Mercados reagem ao ataque em Paris

16.11.2015

 

A segunda-feira é marcada como a primeira sessão nos mercados financeiros desde os ataques em Paris, que mataram mais de 100 pessoas, e os negócios são dominados por uma fuga para ativos mais seguros, o que deprime os mercados emergentes e as ações pelo mundo. Os ataques aéreos iniciados ontem pela França contra o Estado Islâmico devem continuar, o que tende a manter a cautela entre os investidores e pode aumentar a preocupação sobre as perspectivas política e econômica global.

 

O índice MSCI de mercados emergentes era negociado no nível mais baixo desde setembro, com queda de mais de 1%, à medida que o pior ataque terrorista na Europa em uma década aprofundou a preocupação de que a tensão geopolítica irá coibir o comércio internacional e o crescimento econômico global. As moedas de países emergentes perdem terreno ante o dólar, podendo pressionar também o real brasileiro. O euro também recua, mas o iene não, a despeito da inesperada contração de 0,8% da economia japonesa no trimestre passado.

 

O ataque recente em Paris deixa os investidores nervosos, que buscam proteção no dólar, com o terrorismo mostrando-se em ascensão.
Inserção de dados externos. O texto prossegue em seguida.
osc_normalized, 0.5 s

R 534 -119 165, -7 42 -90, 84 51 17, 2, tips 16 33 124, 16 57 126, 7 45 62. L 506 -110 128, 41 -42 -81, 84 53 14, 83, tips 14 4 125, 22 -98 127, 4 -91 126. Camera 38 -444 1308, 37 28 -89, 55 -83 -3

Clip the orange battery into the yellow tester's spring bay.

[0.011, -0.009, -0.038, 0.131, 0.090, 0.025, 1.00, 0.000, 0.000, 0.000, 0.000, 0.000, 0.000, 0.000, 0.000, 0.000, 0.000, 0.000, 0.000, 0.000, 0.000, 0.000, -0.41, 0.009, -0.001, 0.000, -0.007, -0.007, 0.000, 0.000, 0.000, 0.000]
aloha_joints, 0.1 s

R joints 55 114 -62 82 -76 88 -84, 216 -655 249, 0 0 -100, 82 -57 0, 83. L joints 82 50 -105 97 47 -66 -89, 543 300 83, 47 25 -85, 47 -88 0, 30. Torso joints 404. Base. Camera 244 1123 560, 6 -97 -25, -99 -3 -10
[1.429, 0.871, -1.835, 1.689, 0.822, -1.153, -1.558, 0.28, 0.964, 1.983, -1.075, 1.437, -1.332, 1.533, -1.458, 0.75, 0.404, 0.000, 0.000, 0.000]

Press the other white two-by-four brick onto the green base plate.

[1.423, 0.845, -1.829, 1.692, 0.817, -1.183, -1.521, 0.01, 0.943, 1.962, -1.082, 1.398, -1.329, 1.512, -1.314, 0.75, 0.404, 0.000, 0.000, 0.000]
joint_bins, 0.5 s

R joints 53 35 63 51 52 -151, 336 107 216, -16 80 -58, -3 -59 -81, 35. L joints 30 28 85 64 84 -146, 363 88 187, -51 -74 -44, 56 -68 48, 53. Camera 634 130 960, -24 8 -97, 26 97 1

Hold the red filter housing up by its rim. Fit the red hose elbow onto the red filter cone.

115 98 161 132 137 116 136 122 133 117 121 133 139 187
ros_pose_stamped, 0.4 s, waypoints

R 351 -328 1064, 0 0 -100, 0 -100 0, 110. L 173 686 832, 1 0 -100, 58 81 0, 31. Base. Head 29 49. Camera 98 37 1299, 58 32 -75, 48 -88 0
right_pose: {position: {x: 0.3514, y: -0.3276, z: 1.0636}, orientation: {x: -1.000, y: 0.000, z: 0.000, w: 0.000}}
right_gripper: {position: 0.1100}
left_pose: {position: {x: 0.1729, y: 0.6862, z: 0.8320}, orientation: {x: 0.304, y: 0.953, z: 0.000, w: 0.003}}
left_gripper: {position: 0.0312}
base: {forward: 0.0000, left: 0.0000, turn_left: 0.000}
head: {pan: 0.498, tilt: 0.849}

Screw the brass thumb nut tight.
O terror acontece em um momento em que os Estados Unidos se preparam para elevar a taxa de juros pela primeira vez desde 2006 e os investidores estão avaliando o impacto dos atentados de Paris sobre a economia da Europa. Diante disso, o preço do barril de petróleo avança, na faixa de US$ 40.

 

Os índices futuros das bolsas de Nova York estão no campo negativo nesta manhã, assim como as principais bolsas europeias, que ainda tentam reagir ao índice de preços ao consumidor (CPI) na zona do euro no mês passado. O dado deveria consolidar de vez as apostas de mais estímulos monetários na região da moeda única, em meio aos riscos de deflação e da lentidão da atividade, mas o cenário passou a ficar mais incerto.

 

A percepção é de que não há dúvida de que os ataques em Paris irão contribuir para o nervosismo dos investidores no curto prazo. Tudo irá depender do impacto econômico das ações adotadas pelos lados envolvidos. Por ora, o que se vê é uma pequena onda vendedora de ativos mais arriscados, em resposta aos ataques de Paris.

 

Na Ásia, as ações de companhias aéreas caíram, diante das preocupações com os atentados terroristas, o que também tende a dissuadir os turistas de viajar - principalmente para a capital francesa, ponto turístico mais visitado do mundo. A Bolsa de Tóquio caiu 1,04%, enquanto a de Xangai subiu 0,2%, mas Hong Kong recuou 1,48%. Os mercados chineses foram influenciados pela ação de Pequim em conter o aumento da alavancagem em ações.

 

Líderes das 20 maiores economias do mundo que formam o G-20 estão reunidos desde o fim de semana na Turquia, onde o violento atentado na capital francesa virou o principal tema do encontro. Hoje, será divulgada uma declaração separada sobre o terrorismo, que deve fixar prioridades de combate ao terror.

 

A presidente Dilma Rousseff, que está na cidade turca de Antália até hoje, devendo retornar a Brasília no fim do dia. Na agenda de indicadores econômicos hoje, no Brasil, sai mais uma prévia do IPC-S no mês (8h), além do Boletim Focus (8h30) e da balança comercial semanal (15h). Nos EUA, destaque para o índice Empire State de manufatura em novembro (11h30).

 

A semana é encurtada pelo feriado da Consciência Negra em algumas cidades brasileiras, incluindo São Paulo, o que manterá os mercados domésticos fechados na sexta-feira. Assim, a agenda de indicadores econômicos fica espremida, com grande parte das divulgações concentradas na quinta-feira Neste dia, o IBGE anuncia o IPCA-15 deste mês e a taxa de desemprego nas seis principais regiões metropolitanas do país em outubro.

 

Amanhã, é a vez da pesquisa mensal de serviços em setembro e também do IGP-10 de novembro. Na quarta-feira, deve ser divulgado o IBC-Br de setembro e no acumulado do terceiro trimestre. Dados da arrecadação federal e sobre o emprego formal também são esperados, mas sem data confirmada.

 

Já no exterior, as atenções se dividem entre o índice de preços ao consumidor (CPI) norte-americano em outubro, amanhã, e a ata da última reunião do Federal Reserve, que sai na quarta-feira. Também em destaque, os discursos de dirigentes do Fed ao longo da semana e os dados da produção industrial nos Estados Unidos no mês passado, nesta terça-feira. Na Europa e na China, o calendário está mais fraco.